Yadek grew frustrated, sitting back in his seat with a groan.

“I can’t believe I’m going to have to solve this myself,” he shook his head, gripping his staff tightly, “move out of the way.”

Momo darted to the side, watching as the Earl descended his throne. He walked with a limp towards the monster, favoring his left leg as he staggered forward. He put the majority of his weight on his staff, his face contorting with pain whenever he crossed an irregular piece of terrain.

Momo felt immediately bad for her earlier thoughts. He clearly couldn't have traveled the distance from the longhouse by himself.

As the knights took notice of him, they immediately fell back. The Earl's arrival to the fight resembled a torch coming alight inside a swarm of bats, his presence sending shockwaves throughout the crowd. Terror transformed to awe on their faces as he reached the front line, his staff readied.

From a mile above, the creature sloped its head down at him, taking notice of the rest of his army fleeing behind. It gurgled out a sound of displeasure, unhappy to see its food no longer running straight towards it.

With a sudden motion, Yadek jerked his arm up, hoisting his staff parallel to the sky above. The yellow orb at the head of it burned like a dying star, a river of sparks flying from it.

[Holy Beam],” he said softly, clenching his fist.

 

A pillar of sparks shot from the staff and pierced the flesh of the beast, burning a cylindrical hole straight through it. The gelatin wailed loudly, wobbling in dismay. The glob quickly attempted to clog its hole by redistributing the wreckage it had inhaled - crushing chairs and tubes and stoves into putty, regenerating its flesh. After a few moments, it was as if nothing had ever hit it, the hole completely sealed.

“It can heal itself?” one of the nearby knights cried out. The village mob of knights and peasants chattered in panic, looking to the Earl for guidance.

Momo began to sweat. Was that the limit of the Earl’s power? If so, she should probably start running. Or walking. This thing still didn’t move very fast.

“So you can regenerate?” the Earl thought aloud, as if speaking directly to the beast, “interesting. But that will not save you.”

The Earl shifted his left foot backwards, the dirt melting to mud beneath it. He hauled the staff over his right shoulder so the tip of it faced the glob. He winced at the new weight, but nonetheless readied himself for a second casting.

“[Unchain Soul - Holy Flame]” he shouted as a cannonball of fire shot from the staff, enlarging to the size of a small sun as it soared upwards. It moved parabolically until it crashed down on the monster’s face, a carpet of flame unfurling down the length of its body.
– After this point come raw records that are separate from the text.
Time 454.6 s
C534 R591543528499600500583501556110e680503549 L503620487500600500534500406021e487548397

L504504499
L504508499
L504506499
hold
The glob writhed like a fish out of water as its flesh was burnt to a crisp. Its extremities turned to ash, its insides spilling out like an avalanche.

The crowd was immediately drowned in a flood of objects - floorboards, tubs, stray cats. A kitchen table soared directly for the Earl’s head, which he quickly sent soaring in the opposite direction with a light hit of his staff.

Momo blinked. It was like something out of a cartoon.

⟡ For defeating the oversized minion of a powerful rival necromancer, you have gained 2 levels in [Necromage Initiate].
You have gained the skill [Abysmal Burst].

[Abysmal Burst]: Fire a powerful beam of Death magic at your foe.

Momo looked at the paper quizzically. Two entire levels? But she had barely touched the thing.

Regardless - [Abysmal Burst] was just what she needed. She had been sorely lacking ways to defend herself.

She quickly tore the paper in two as one of the Earl’s knights looked over her shoulder excitedly.

“Get anything good?” he grinned, holding his own stack of parchment. He didn’t seem to notice her quickly disposing of her own.

“I’m confused,” she mumbled, noticing as half the crowd was busy studying the papers in their hands, “didn’t the Earl do all the work? Why is everyone getting levels?”

“Why do you think I was jamming my spear up that thing’s arse?” he laughed, “it’s the one-hit rule - as long as you get a single hit on an enemy, you’ll be rewarded with a good chunk of experience. ‘Course, the one who deals the fatal blow gets a bit more, but it ain’t too substantial a’ difference.”

He showed her his parchment. Momo noticed how different it looked from hers. While Momo’s was covered in Morgana’s skeletal koi fish - his was painted with an entirely different insignia: a shield, engraved with the face of a bear.

“Can I ask you another question?” Momo muttered.

“Shoot!” he said, too giddy to be bothered.

“What’s that shield about? The one with the bear face?”

He curled his eyebrows, “the symbol of Ursa?”

“Um, sure.”

“It’s just that,” he seemed dumbfounded, “symbol a’ Ursa. The symbol appearin’ on your page just shows what God has claimed you. I’m a [Nature Paladin], and Ursa’s the God of Nature and Wildlife, so he’s keen on me.”

“Claimed?” she squinted, “what does that mean?”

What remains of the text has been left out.